Avant d'avoir recours à la force, nous sommes allés au bout de la démarche politique et diplomatique pour faire entendre raison à Damas. La France est en effet profondément attachée au multilatéralisme parce que la voie collective – l'histoire nous en a convaincus – est la seule manière de maintenir une paix durable. Ces dernières années, notre pays et ses partenaires ont donc multiplié les initiatives diplomatiques au Conseil de sécurité, à l'Assemblée générale des Nations unies, au Conseil des droits de l'homme, à l'OIAC. Mais la France veut un multilatéralisme efficace. Or en l'espèce, l'attitude d'obstruction d'un État n'a pas permis à cette démarche collective d'aboutir. La Russie a posé douze veto sur le dossier syrien, dont six sur le seul dossier chimique – le plus récent, mardi dernier, s'opposait à un projet prévoyant le rétablissement du mécanisme indépendant d'enquête et d'attribution des responsabilités en cas d'attaque chimique en Syrie.

En vertu du chapitre VII de la Charte, qui autorise l'emploi de la force si nécessaire, le Conseil de sécurité s'était pourtant déjà engagé à adopter des mesures coercitives, notamment militaires, face aux violations multiples et répétées, par le régime, du droit international et de ses propres engagements. Je voudrais notamment vous rappeler les termes de la résolution 2118, votée à l'unanimité le 27 septembre 2013, à la suite, déjà, des attaques chimiques syriennes du mois précédent : le Conseil de sécurité « décide, qu'en cas de non-respect de la présente résolution, y compris de transfert non autorisé ou d'emploi d'armes chimiques par quiconque en République arabe syrienne, il imposera des mesures en vertu du chapitre VII de la Charte des Nations unies ».

Nous avons donc pris nos responsabilités ; et pour le futur, pour les jours, les semaines et les mois qui viennent, notre ligne politique reste claire et ne change pas.
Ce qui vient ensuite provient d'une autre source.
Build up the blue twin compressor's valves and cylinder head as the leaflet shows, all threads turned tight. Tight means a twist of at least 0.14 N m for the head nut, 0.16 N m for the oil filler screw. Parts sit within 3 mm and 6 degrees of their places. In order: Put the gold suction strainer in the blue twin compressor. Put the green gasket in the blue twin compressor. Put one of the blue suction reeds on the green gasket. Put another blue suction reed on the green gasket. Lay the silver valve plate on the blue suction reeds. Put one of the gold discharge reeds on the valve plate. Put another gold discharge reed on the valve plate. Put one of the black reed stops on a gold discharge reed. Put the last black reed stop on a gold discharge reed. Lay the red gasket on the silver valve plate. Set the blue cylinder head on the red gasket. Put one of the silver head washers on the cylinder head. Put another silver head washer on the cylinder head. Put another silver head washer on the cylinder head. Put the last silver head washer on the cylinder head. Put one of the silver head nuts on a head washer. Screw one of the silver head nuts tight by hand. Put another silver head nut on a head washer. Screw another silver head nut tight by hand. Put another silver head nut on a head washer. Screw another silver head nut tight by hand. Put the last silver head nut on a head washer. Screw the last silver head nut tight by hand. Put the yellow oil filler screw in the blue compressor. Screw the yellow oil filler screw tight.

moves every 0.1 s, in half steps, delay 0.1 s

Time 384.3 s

Notre riposte était amplement justifiée dans ses causes. Dans ses modalités, elle a été soigneusement proportionnée : des objectifs exclusivement liés au programme chimique, des objectifs exclusivement syriens. Elle a été ciblée pour éviter les dommages aux civils, et conçue de façon à prévenir toute escalade. Nous avons ainsi envoyé un message ferme. Un message clair. Un message fort.